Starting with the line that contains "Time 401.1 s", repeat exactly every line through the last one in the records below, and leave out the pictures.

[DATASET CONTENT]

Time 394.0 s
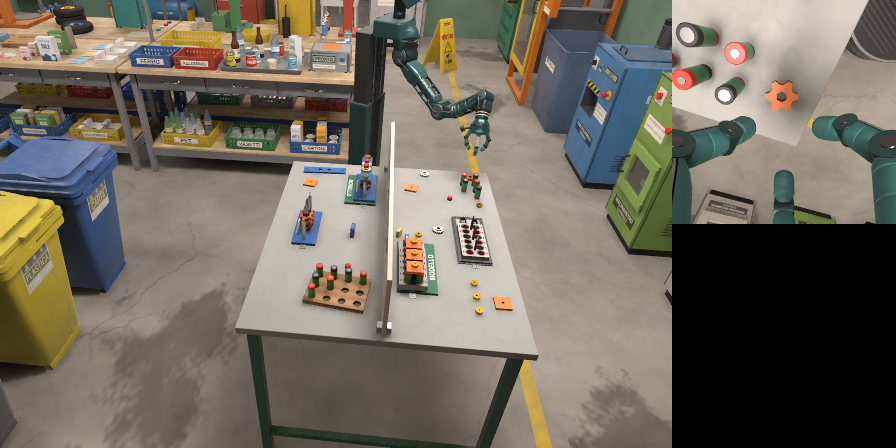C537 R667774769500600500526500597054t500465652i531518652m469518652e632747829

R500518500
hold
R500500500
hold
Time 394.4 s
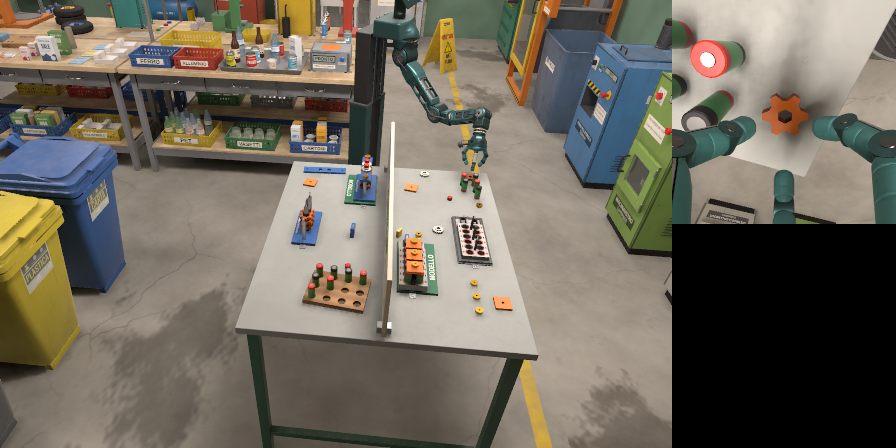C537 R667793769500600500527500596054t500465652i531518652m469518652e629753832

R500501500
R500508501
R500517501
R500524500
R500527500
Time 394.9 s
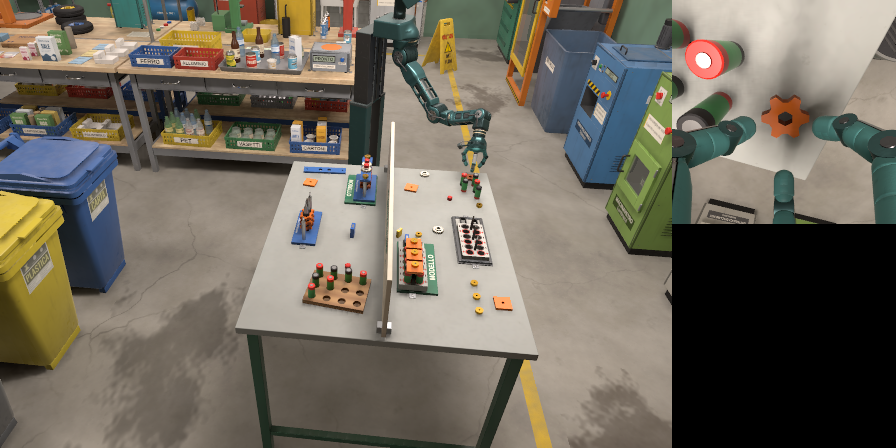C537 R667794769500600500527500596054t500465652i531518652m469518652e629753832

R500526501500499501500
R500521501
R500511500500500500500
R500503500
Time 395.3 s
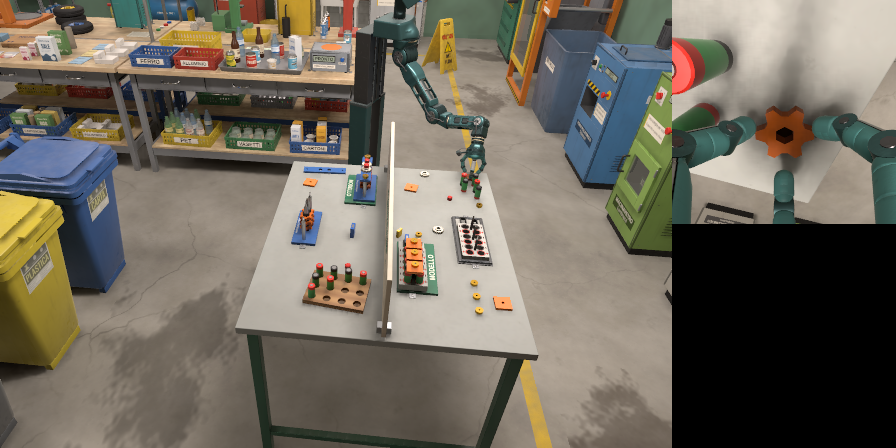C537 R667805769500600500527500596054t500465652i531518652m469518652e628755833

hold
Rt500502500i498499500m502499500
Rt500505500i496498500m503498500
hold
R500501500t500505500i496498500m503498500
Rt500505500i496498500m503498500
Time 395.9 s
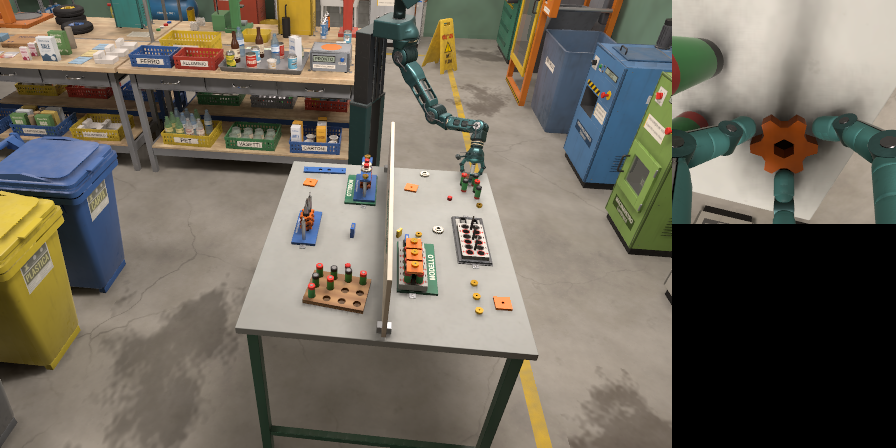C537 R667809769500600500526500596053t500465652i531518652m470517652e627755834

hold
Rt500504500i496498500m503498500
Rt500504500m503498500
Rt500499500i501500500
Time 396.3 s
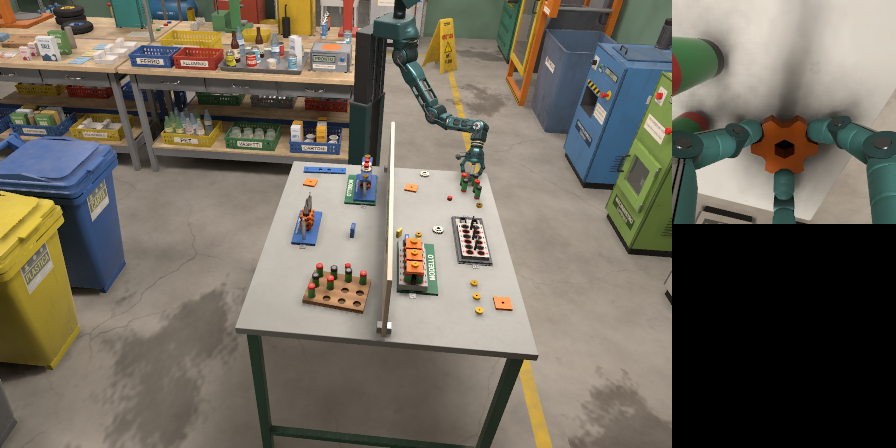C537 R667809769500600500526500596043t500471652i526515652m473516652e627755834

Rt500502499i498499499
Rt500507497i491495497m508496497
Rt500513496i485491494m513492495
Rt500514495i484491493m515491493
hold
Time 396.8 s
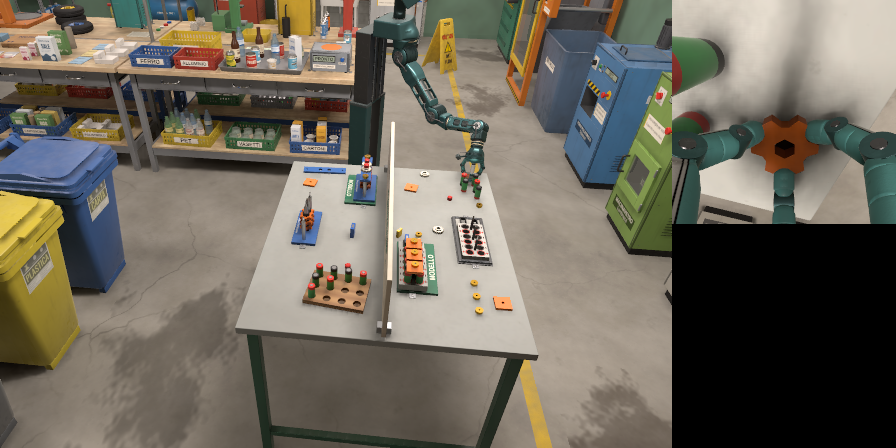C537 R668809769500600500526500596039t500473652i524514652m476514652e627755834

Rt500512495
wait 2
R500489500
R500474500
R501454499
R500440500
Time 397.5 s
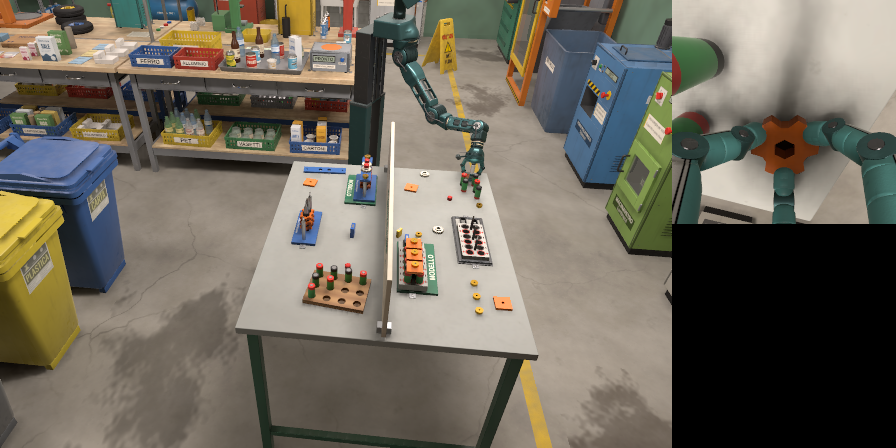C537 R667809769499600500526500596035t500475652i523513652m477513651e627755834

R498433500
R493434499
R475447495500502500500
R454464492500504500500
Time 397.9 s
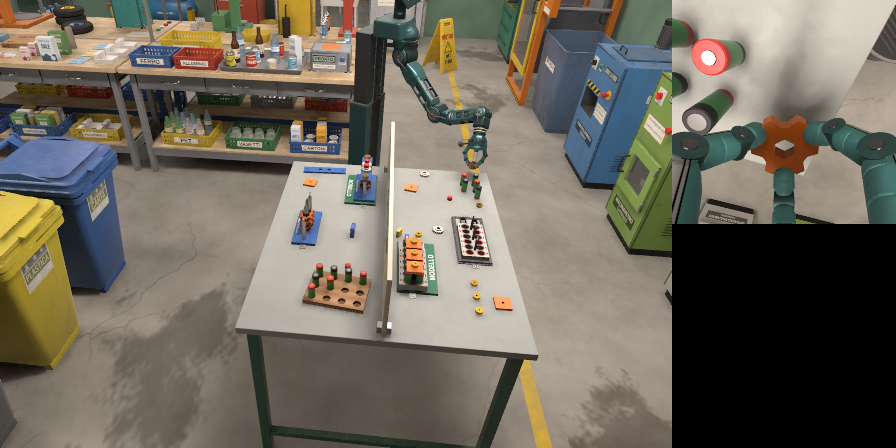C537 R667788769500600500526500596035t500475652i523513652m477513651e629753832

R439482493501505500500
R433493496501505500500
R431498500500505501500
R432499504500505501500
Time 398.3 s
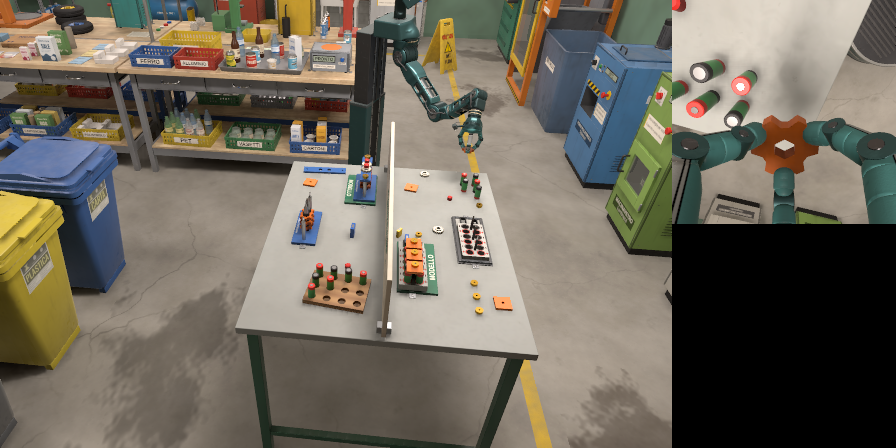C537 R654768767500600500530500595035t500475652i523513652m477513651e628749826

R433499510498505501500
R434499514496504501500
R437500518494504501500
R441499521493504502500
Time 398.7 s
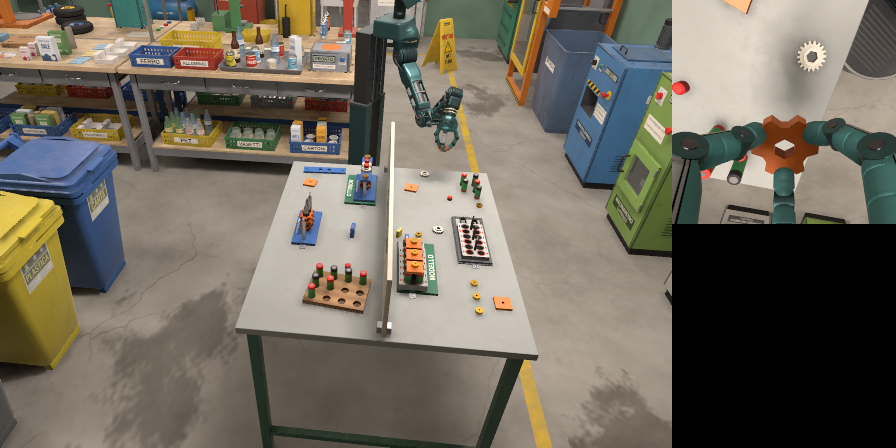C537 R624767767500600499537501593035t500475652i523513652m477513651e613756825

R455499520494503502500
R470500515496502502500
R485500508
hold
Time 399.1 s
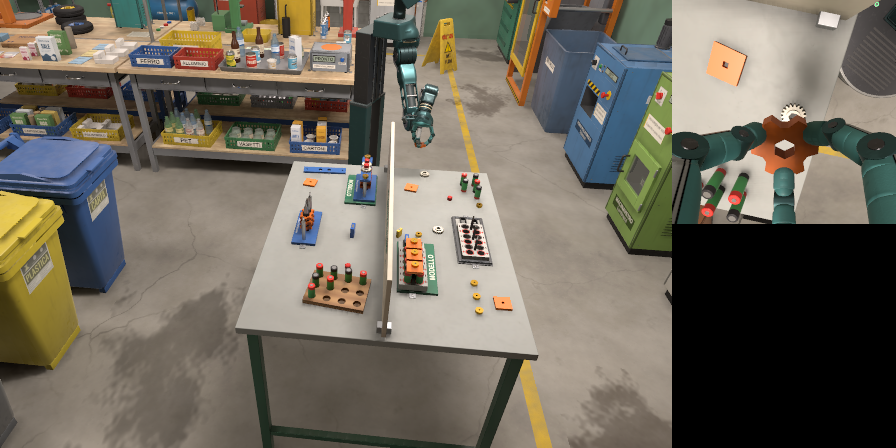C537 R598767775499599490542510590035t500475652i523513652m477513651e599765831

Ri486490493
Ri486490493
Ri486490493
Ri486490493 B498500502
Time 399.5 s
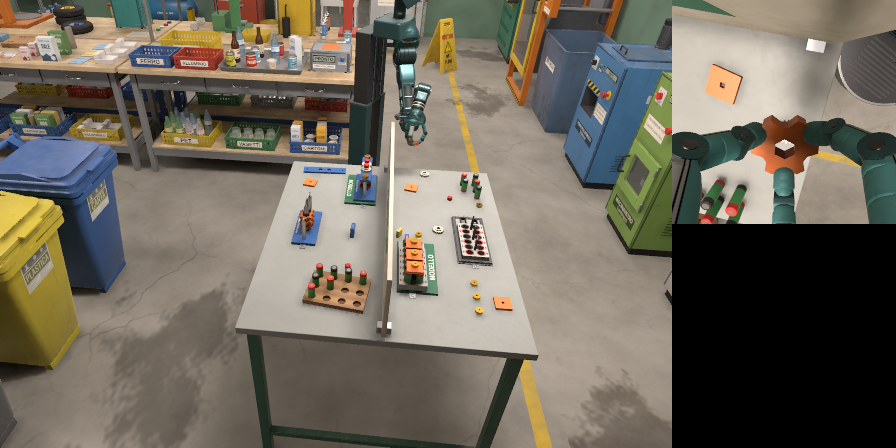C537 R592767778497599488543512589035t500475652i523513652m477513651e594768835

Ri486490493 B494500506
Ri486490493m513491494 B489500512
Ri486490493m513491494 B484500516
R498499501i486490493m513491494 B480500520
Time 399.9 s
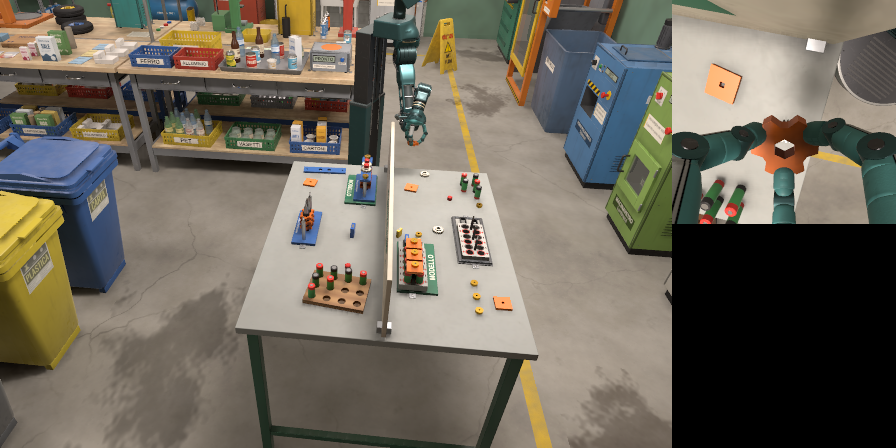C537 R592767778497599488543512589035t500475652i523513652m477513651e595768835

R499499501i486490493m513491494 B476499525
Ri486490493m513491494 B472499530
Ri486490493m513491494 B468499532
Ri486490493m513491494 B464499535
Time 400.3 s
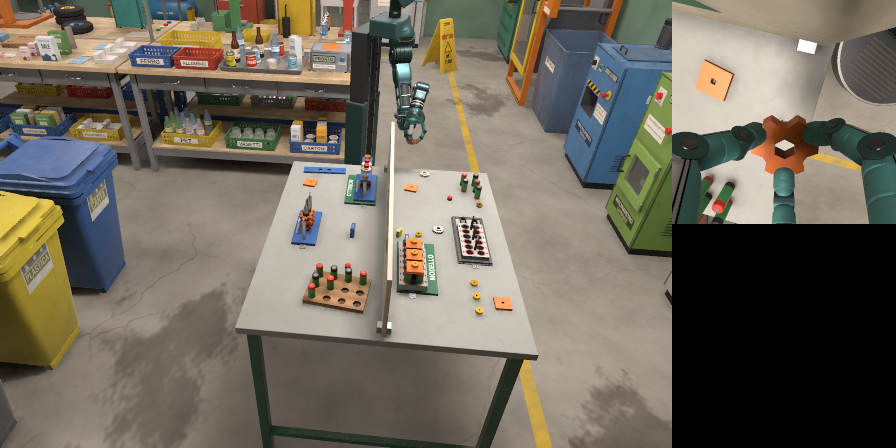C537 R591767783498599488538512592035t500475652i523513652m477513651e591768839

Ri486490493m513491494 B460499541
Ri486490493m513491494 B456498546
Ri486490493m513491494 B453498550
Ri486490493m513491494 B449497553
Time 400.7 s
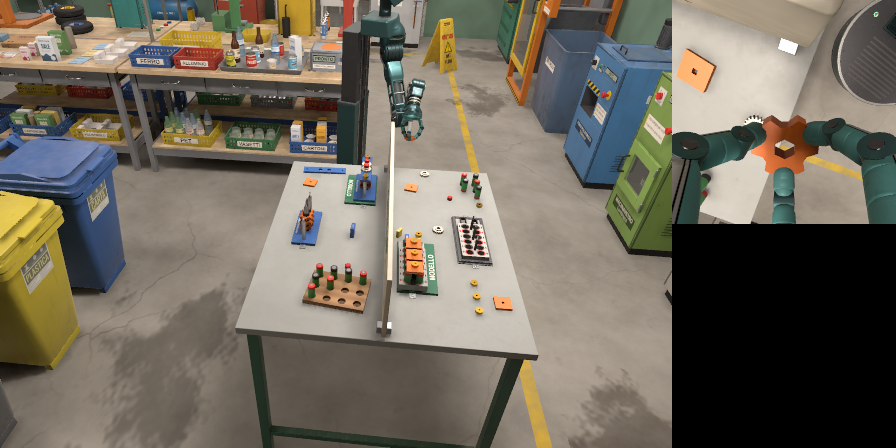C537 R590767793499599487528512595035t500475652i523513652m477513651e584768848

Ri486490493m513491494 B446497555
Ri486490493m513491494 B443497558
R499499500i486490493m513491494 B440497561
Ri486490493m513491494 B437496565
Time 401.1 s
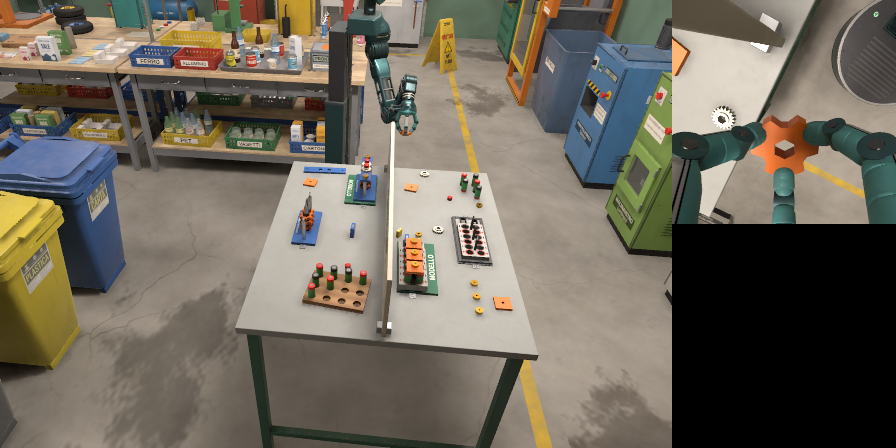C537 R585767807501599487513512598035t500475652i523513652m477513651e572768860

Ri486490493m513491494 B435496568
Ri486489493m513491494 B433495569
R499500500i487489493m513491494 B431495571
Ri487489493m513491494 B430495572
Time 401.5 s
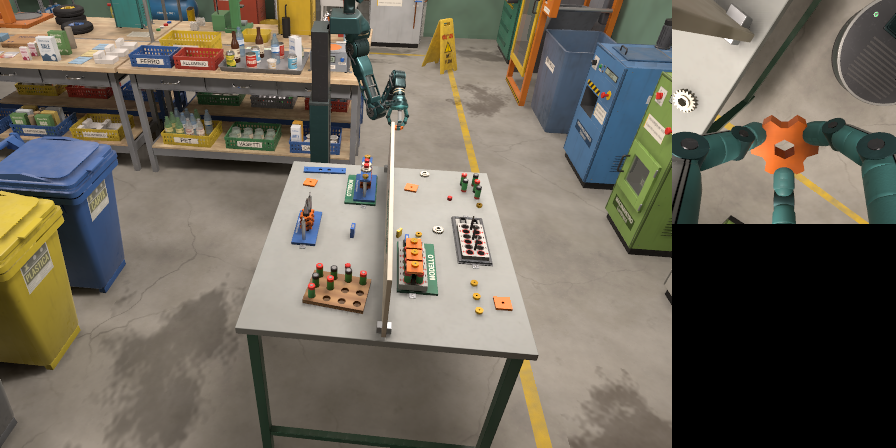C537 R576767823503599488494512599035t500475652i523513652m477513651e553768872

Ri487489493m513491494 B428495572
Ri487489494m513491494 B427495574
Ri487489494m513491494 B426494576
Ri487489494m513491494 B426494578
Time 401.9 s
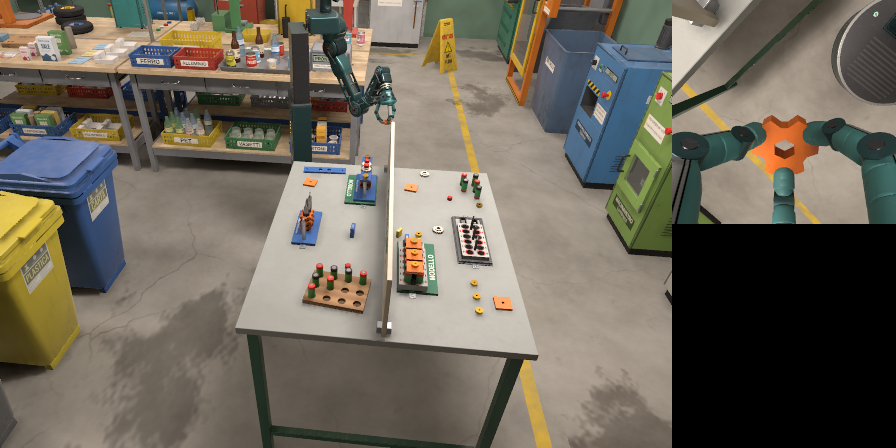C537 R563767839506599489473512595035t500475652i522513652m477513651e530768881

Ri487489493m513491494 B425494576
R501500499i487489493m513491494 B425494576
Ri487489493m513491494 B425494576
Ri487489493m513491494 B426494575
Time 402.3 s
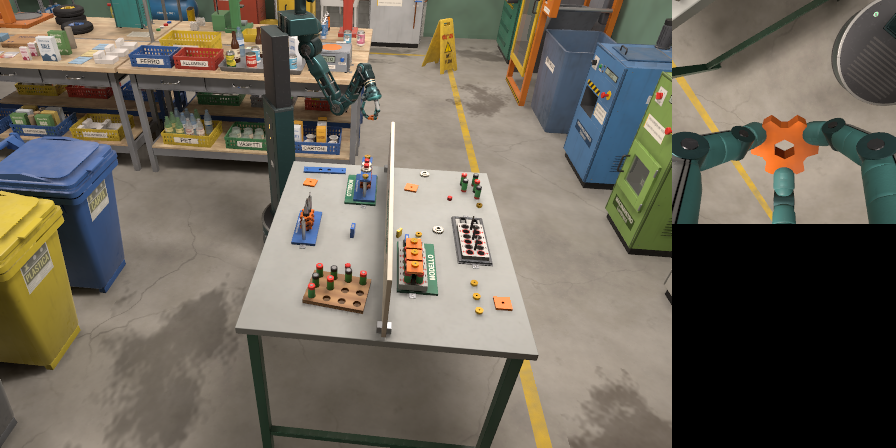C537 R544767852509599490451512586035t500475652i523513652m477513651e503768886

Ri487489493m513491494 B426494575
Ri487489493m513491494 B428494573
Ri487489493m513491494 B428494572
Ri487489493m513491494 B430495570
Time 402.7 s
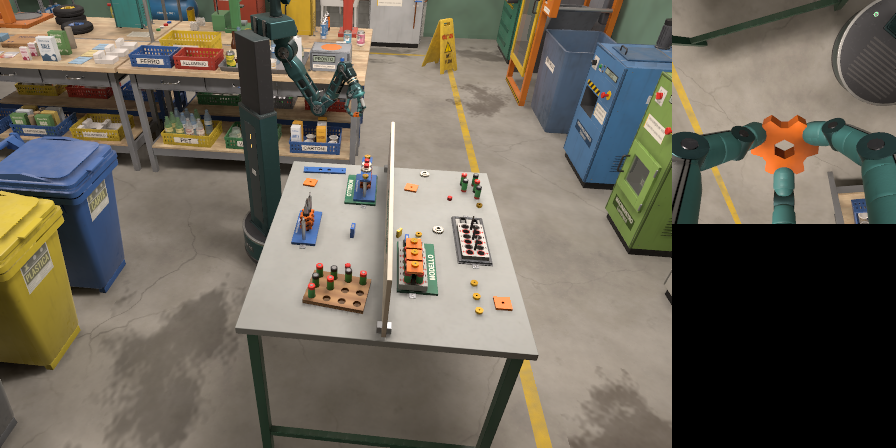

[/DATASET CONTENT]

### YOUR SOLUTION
Time 401.1 s
C537 R585767807501599487513512598035t500475652i523513652m477513651e572768860

Ri486490493m513491494 B435496568
Ri486489493m513491494 B433495569
R499500500i487489493m513491494 B431495571
Ri487489493m513491494 B430495572
Time 401.5 s
C537 R576767823503599488494512599035t500475652i523513652m477513651e553768872

Ri487489493m513491494 B428495572
Ri487489494m513491494 B427495574
Ri487489494m513491494 B426494576
Ri487489494m513491494 B426494578
Time 401.9 s
C537 R563767839506599489473512595035t500475652i522513652m477513651e530768881

Ri487489493m513491494 B425494576
R501500499i487489493m513491494 B425494576
Ri487489493m513491494 B425494576
Ri487489493m513491494 B426494575
Time 402.3 s
C537 R544767852509599490451512586035t500475652i523513652m477513651e503768886

Ri487489493m513491494 B426494575
Ri487489493m513491494 B428494573
Ri487489493m513491494 B428494572
Ri487489493m513491494 B430495570
Time 402.7 s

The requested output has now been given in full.